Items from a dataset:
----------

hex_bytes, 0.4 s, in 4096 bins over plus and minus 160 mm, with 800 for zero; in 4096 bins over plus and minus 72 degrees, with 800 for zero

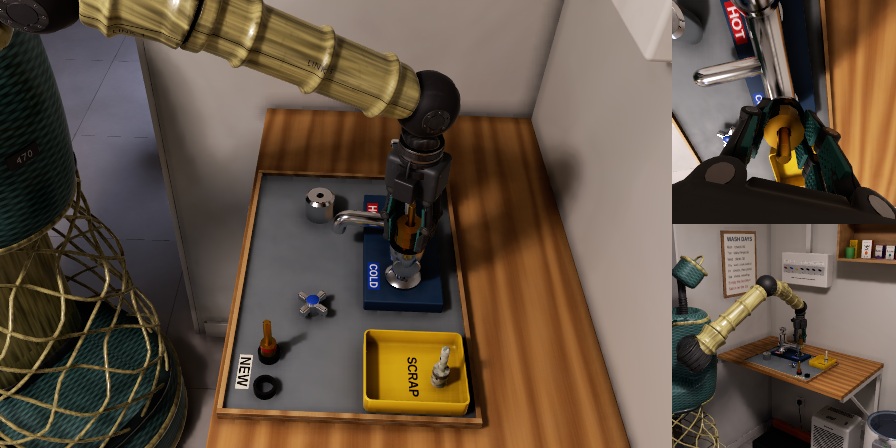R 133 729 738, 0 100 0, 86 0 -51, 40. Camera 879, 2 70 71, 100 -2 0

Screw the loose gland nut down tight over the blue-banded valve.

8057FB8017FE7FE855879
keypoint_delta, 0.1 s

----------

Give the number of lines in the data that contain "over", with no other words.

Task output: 2